By John Richardson
 And they devoted themselves to the apostles’ teaching and the fellowship, to the breaking of bread and the prayers.  And awe came upon every soul, and many wonders and signs were being done through the apostles.  And all who believed were together and had all things in common.  And they were selling their possessions and belongings and distributing the proceeds to all, as any had need.  And day by day, attending the temple together and breaking bread in their homes, they received their food with glad and generous hearts,  praising God and having favor with all the people. And the Lord added to their number day by day those who were being saved.
Online worship services are a must amidst coronavirus concerns. Let’s be careful how we speak about online worship services. Gathering around the TV is not “having church” as if the church is an event we attend. When we gather back together, we will arrive at a building to worship, but we do not go to church; we—those believing and following Jesus—are the church. A basketball team does not travel to a location to play and call the location “the team,” nor do they watch basketball on TV and call it “the team.” A basketball team is still the team whether they are with other teammates or not. A basketball team is a team when they are playing a game and practicing, and they remain a team even when they do not do those things. Also, the coach of the team is part of the team but is not the team. The same can be said about the pastors/leaders of the church. The church is not its pastors exclusively. A church is a local body of believers who have trusted Christ and covenanted together to walk toward Christ. The church is always the group of believers who at times gather to worship and other times cannot. You are part of Harmony Hill Baptist Church if you are a follower of Christ and have joined through membership to covenant together and walk toward Christ. One may ask, “Why explain it?” Right language informs right understanding which leads to right action. If church is a building alone, then many “churches” in Acts (without buildings) were not churches. If church was a service alone, then why was Jesus talking about making disciples? Church is people who gather together to hear God’s Word, encourage each other, and leave to share the gospel.
- “They” in our text is the church that formed after the arrival of the Holy Spirit and the repentance of those who committed to follow Christ and were baptized. 3000 people were added to the church, which is monumental. What did the church do? The church gathered together to hear the Word taught, to fellowship, to break bread (Lord’s Supper) and pray (baptism had already happened). The church (already defined as church) gathered, which points to the fact that a service is not the church (v. 42).
- The apostles did many signs as a means to strengthen the church in its infancy. Wonder fell on all the souls before the signs; therefore, the signs were not the point. The gathering of the church was changing lives (v. 43).
- The church had all things in common, not that personal possessions were absent, but the possessions they had were freely shared with all. The response to gathering together was a love that pushed beyond the bounds of self.

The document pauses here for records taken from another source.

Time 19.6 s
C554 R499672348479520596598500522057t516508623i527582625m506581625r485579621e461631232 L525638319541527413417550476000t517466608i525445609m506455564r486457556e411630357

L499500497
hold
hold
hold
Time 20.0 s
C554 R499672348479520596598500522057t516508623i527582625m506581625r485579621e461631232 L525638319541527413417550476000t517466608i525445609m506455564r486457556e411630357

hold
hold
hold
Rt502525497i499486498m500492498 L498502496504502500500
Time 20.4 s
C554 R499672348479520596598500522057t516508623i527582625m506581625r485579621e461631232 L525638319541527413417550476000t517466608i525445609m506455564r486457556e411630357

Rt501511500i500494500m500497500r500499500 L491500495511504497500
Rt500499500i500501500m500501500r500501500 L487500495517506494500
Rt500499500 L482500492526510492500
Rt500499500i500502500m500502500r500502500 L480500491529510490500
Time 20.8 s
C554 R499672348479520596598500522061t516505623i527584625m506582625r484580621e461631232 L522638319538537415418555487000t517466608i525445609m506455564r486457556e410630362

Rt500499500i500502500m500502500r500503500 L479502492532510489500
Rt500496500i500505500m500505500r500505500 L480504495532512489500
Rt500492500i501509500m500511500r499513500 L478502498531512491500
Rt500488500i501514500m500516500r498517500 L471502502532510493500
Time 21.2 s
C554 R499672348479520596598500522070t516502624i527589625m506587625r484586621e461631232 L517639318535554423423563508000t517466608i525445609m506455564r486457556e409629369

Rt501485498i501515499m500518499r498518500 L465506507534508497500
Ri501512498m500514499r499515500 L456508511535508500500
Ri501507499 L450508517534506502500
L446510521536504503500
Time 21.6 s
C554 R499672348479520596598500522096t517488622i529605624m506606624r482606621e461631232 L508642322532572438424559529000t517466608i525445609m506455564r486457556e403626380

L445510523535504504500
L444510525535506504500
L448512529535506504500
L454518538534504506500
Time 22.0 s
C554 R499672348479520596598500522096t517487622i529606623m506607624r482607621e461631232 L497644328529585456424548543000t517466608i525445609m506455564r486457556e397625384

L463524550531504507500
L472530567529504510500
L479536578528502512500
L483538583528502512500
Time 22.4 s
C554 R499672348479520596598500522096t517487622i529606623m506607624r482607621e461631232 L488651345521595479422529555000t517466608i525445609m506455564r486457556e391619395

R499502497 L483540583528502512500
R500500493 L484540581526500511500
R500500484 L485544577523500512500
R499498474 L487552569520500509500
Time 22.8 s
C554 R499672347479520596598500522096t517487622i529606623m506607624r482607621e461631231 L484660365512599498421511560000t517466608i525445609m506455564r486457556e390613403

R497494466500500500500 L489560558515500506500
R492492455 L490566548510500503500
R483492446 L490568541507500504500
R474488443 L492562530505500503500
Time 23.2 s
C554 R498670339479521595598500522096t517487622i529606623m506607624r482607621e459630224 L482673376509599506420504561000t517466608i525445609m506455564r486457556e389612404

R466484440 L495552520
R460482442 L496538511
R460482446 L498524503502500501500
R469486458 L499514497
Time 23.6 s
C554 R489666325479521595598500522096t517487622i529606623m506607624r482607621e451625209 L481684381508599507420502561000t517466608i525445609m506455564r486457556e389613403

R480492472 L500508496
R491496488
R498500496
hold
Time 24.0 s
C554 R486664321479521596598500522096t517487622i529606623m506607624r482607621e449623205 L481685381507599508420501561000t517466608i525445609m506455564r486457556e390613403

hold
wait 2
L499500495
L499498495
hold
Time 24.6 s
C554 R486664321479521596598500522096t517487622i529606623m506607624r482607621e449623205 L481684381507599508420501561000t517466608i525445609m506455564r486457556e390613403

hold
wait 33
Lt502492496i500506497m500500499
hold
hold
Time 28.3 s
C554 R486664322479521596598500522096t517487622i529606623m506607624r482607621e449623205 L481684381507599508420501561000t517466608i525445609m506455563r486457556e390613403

Hearing God’s Word moved people to care for brothers and sisters in Christ. Needs met among members is not based only on the love we have for one another; it’s actually propelled by how much we love God, understanding how He has loved us (vv. 44-45).
- The church attended the temple daily as a gathered body of believers. The temple was possibly the only place large enough to gather together as a body of believers (church). The temple was not the church any more than the apostles were the church; the church was the people who were submitting to the leadership of the apostles and gathering together in worship. Would you like to gather daily with the church? If not, maybe it’s time to think more deeply about eternity with Christ and the saints (v. 46).
- Glad and generous hearts are marks of the church… glad to eat together, glad to have a faith family, generous with each other. The scattered church ate meals together, praised God together, and shared everything. The life of the church gathering both in corporate worship and in homes had changed those who were not a part of the church. People saw the life of the church and asked questions about why they had glad and generous hearts. The church—not service/building but God’s people—gathering and scattering brought many sons and daughters into the kingdom by means of the Holy Spirit (vv. 46-47).
When you “miss” church, what immediately comes to mind? If seeing brothers and sisters in Christ is not on your mind, then it is possible that church needs to be redefined in your life. People miss singing, hearing God’s Word, baptism, and the Lord’s Supper, but we must miss doing that with one another.
- Reach out to people, the church, and share words of encouragement, asking them how you can pray.
- Be careful to not say church is an online service or church is when we gather back an hour a week. This view will lead to the end of church and life lived apart from things detailed in Acts 2.
- Thank God for your church, not just the leaders, resources, buildings, but the people whom God has sovereignly placed in your life to help you pursue Christ. Seek a way to share a meal with another member via Zoom or deliver a meal.
- Seek to care for those who are part of your church by asking if anyone needs anything. With a glad and generous heart, meet that need.
Ask God to give you a bigger passion and burden for those who are part of the church. Request that God would open your eyes to the needs of others. Praise God for saving you and those who are part of Harmony Hill.